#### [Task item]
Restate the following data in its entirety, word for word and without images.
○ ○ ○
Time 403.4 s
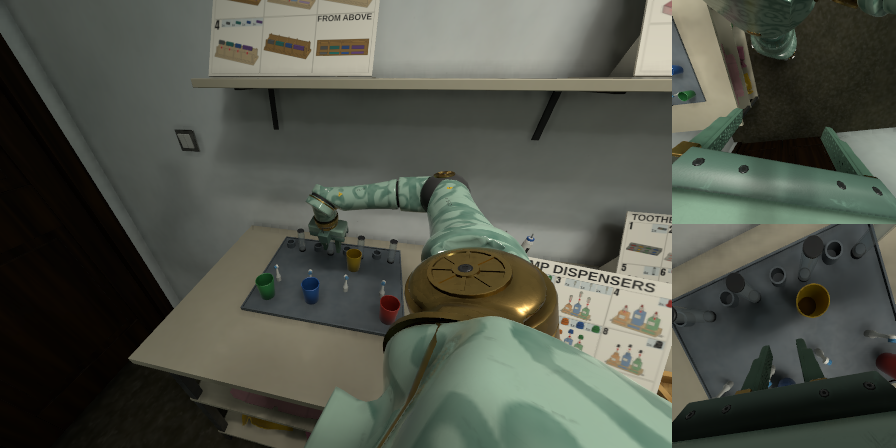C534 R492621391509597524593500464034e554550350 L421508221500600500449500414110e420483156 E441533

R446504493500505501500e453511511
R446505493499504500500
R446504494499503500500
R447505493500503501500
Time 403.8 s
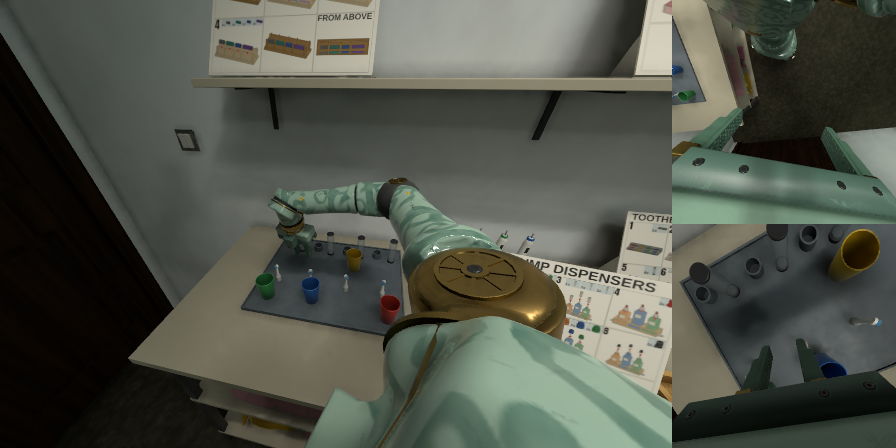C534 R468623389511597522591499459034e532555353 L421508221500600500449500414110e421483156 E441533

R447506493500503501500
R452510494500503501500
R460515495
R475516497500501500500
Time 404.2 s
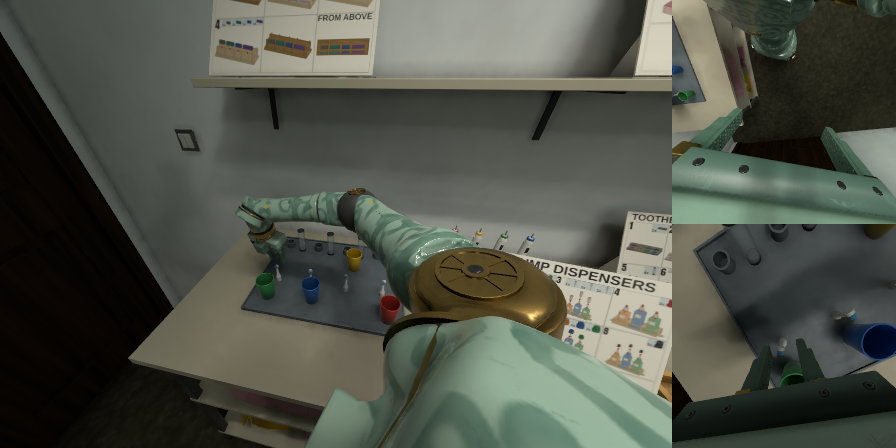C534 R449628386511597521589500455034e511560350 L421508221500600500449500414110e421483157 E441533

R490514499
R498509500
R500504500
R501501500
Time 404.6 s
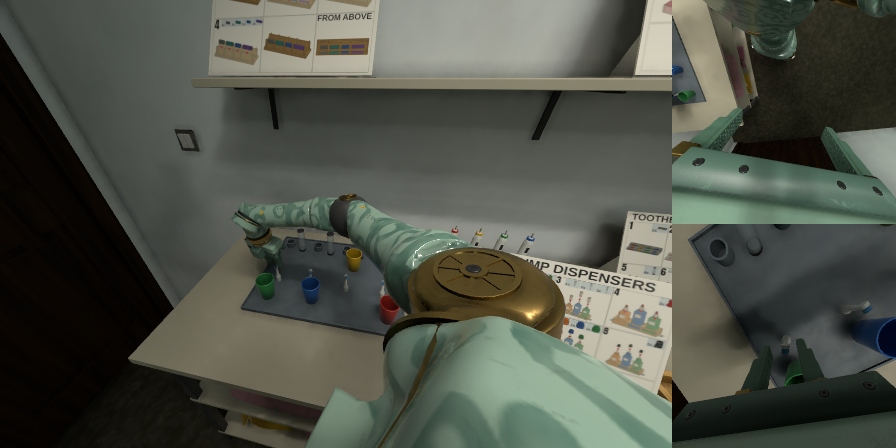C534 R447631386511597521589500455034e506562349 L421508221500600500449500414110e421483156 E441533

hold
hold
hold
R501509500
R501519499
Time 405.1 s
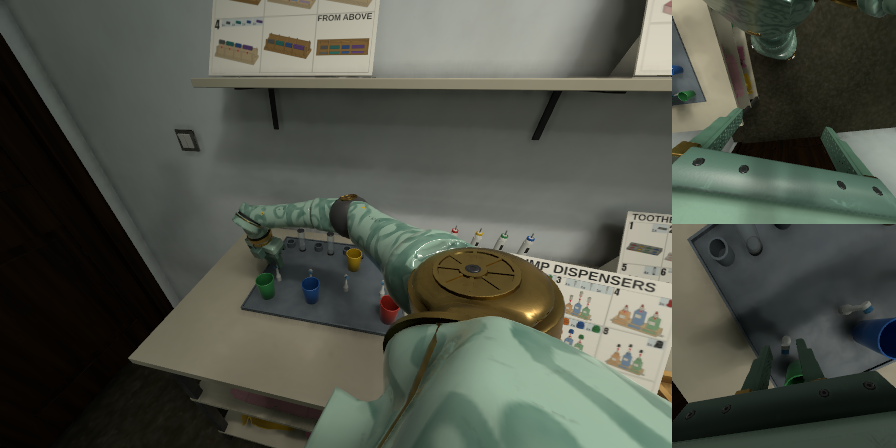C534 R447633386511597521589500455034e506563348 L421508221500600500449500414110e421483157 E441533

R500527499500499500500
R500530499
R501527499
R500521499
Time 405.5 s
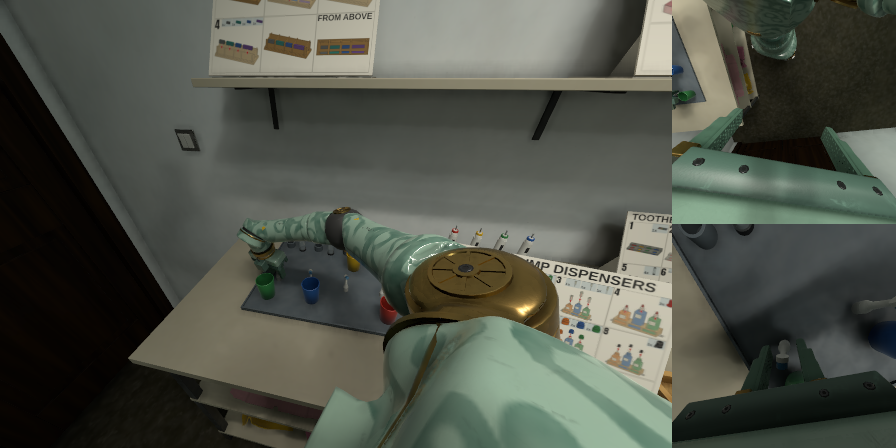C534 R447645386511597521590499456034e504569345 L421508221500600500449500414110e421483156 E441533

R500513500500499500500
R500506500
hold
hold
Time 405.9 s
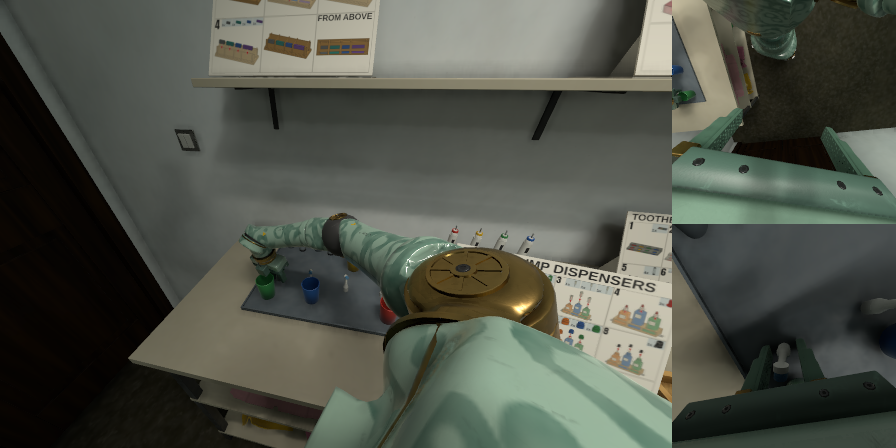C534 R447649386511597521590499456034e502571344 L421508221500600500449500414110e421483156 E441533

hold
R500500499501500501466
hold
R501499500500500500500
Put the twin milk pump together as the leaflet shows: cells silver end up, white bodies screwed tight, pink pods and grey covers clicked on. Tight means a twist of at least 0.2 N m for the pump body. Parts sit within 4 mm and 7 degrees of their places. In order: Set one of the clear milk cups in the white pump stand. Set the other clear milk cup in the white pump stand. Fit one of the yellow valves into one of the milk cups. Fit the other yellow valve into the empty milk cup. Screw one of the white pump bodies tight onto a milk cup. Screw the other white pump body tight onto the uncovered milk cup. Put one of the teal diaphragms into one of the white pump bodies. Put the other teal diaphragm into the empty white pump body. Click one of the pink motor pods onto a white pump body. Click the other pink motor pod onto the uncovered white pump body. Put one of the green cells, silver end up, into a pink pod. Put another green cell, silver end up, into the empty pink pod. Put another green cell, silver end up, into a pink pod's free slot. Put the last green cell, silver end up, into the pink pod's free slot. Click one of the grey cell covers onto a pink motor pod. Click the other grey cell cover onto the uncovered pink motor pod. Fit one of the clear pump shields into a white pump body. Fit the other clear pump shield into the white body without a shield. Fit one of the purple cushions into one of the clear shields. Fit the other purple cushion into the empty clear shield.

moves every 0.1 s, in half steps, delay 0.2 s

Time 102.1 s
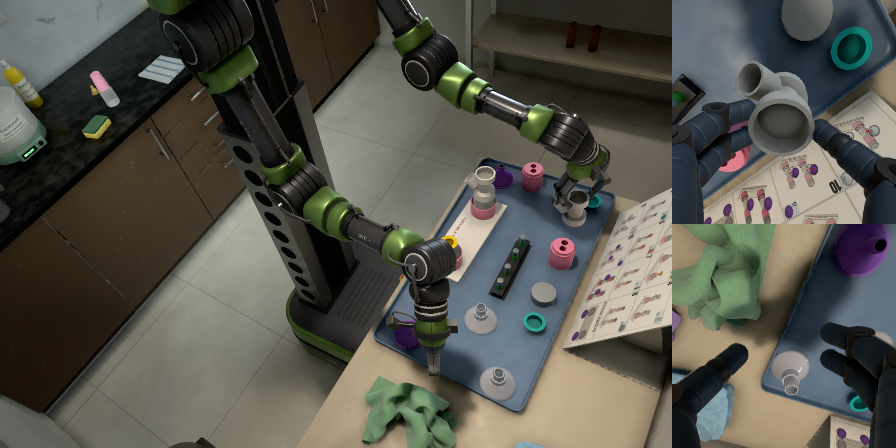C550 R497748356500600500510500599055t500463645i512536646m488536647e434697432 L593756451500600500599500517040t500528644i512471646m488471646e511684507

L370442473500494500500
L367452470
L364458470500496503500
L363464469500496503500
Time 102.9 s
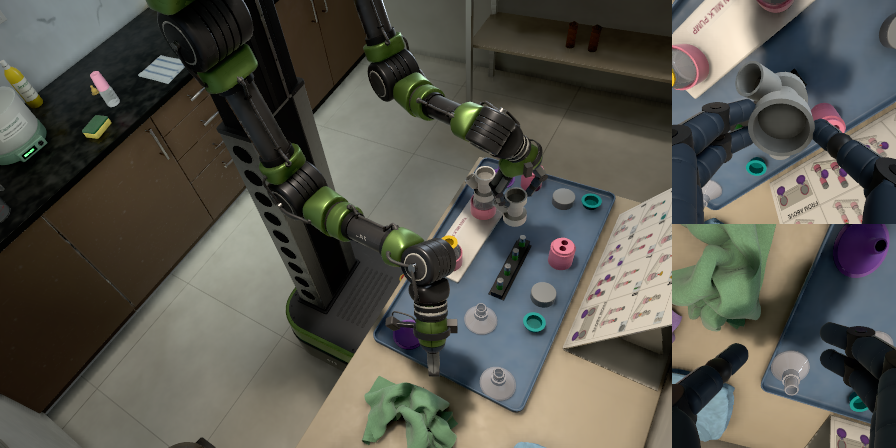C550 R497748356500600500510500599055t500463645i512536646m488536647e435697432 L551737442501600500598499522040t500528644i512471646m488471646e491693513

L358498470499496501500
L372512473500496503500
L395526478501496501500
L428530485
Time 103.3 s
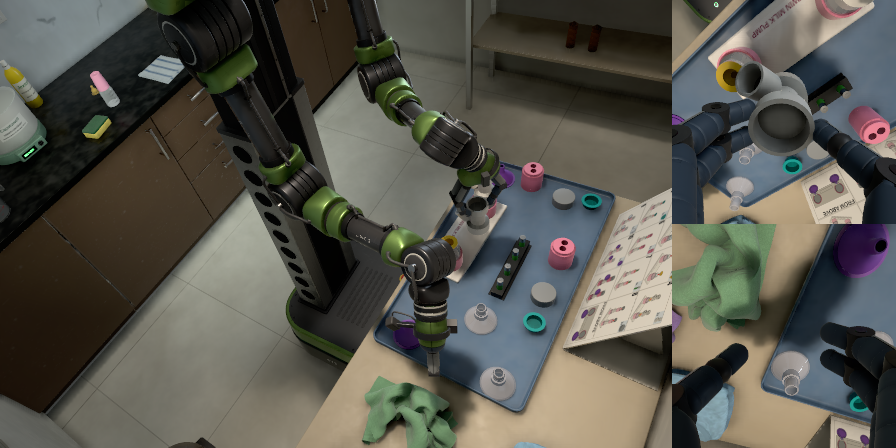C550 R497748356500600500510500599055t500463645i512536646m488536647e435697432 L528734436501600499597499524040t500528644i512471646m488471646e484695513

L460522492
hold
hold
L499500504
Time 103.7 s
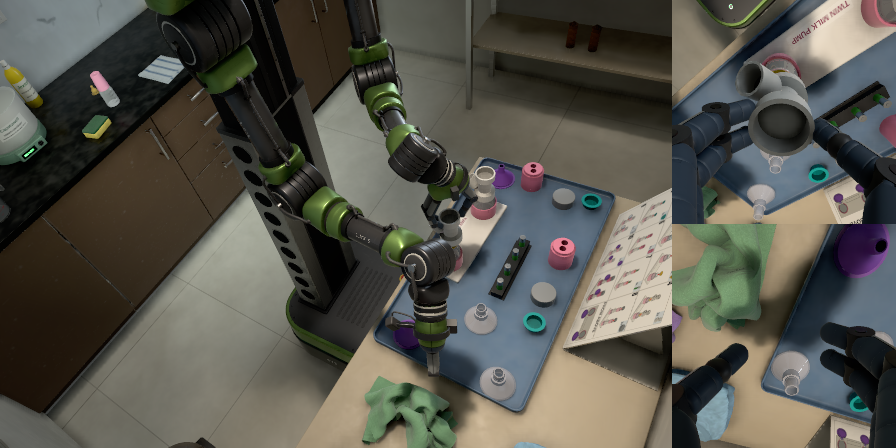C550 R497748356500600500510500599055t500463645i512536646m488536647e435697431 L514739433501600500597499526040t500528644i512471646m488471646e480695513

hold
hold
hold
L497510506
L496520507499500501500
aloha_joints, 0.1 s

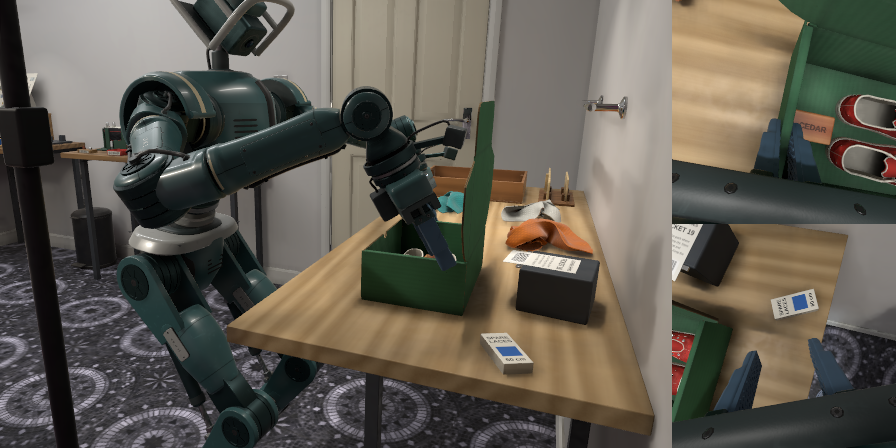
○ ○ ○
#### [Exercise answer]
Time 403.4 s
C534 R492621391509597524593500464034e554550350 L421508221500600500449500414110e420483156 E441533

R446504493500505501500e453511511
R446505493499504500500
R446504494499503500500
R447505493500503501500
Time 403.8 s
C534 R468623389511597522591499459034e532555353 L421508221500600500449500414110e421483156 E441533

R447506493500503501500
R452510494500503501500
R460515495
R475516497500501500500
Time 404.2 s
C534 R449628386511597521589500455034e511560350 L421508221500600500449500414110e421483157 E441533

R490514499
R498509500
R500504500
R501501500
Time 404.6 s
C534 R447631386511597521589500455034e506562349 L421508221500600500449500414110e421483156 E441533

hold
hold
hold
R501509500
R501519499
Time 405.1 s
C534 R447633386511597521589500455034e506563348 L421508221500600500449500414110e421483157 E441533

R500527499500499500500
R500530499
R501527499
R500521499
Time 405.5 s
C534 R447645386511597521590499456034e504569345 L421508221500600500449500414110e421483156 E441533

R500513500500499500500
R500506500
hold
hold
Time 405.9 s
C534 R447649386511597521590499456034e502571344 L421508221500600500449500414110e421483156 E441533

hold
R500500499501500501466
hold
R501499500500500500500
Put the twin milk pump together as the leaflet shows: cells silver end up, white bodies screwed tight, pink pods and grey covers clicked on. Tight means a twist of at least 0.2 N m for the pump body. Parts sit within 4 mm and 7 degrees of their places. In order: Set one of the clear milk cups in the white pump stand. Set the other clear milk cup in the white pump stand. Fit one of the yellow valves into one of the milk cups. Fit the other yellow valve into the empty milk cup. Screw one of the white pump bodies tight onto a milk cup. Screw the other white pump body tight onto the uncovered milk cup. Put one of the teal diaphragms into one of the white pump bodies. Put the other teal diaphragm into the empty white pump body. Click one of the pink motor pods onto a white pump body. Click the other pink motor pod onto the uncovered white pump body. Put one of the green cells, silver end up, into a pink pod. Put another green cell, silver end up, into the empty pink pod. Put another green cell, silver end up, into a pink pod's free slot. Put the last green cell, silver end up, into the pink pod's free slot. Click one of the grey cell covers onto a pink motor pod. Click the other grey cell cover onto the uncovered pink motor pod. Fit one of the clear pump shields into a white pump body. Fit the other clear pump shield into the white body without a shield. Fit one of the purple cushions into one of the clear shields. Fit the other purple cushion into the empty clear shield.

moves every 0.1 s, in half steps, delay 0.2 s

Time 102.1 s
C550 R497748356500600500510500599055t500463645i512536646m488536647e434697432 L593756451500600500599500517040t500528644i512471646m488471646e511684507

L370442473500494500500
L367452470
L364458470500496503500
L363464469500496503500
Time 102.9 s
C550 R497748356500600500510500599055t500463645i512536646m488536647e435697432 L551737442501600500598499522040t500528644i512471646m488471646e491693513

L358498470499496501500
L372512473500496503500
L395526478501496501500
L428530485
Time 103.3 s
C550 R497748356500600500510500599055t500463645i512536646m488536647e435697432 L528734436501600499597499524040t500528644i512471646m488471646e484695513

L460522492
hold
hold
L499500504
Time 103.7 s
C550 R497748356500600500510500599055t500463645i512536646m488536647e435697431 L514739433501600500597499526040t500528644i512471646m488471646e480695513

hold
hold
hold
L497510506
L496520507499500501500
aloha_joints, 0.1 s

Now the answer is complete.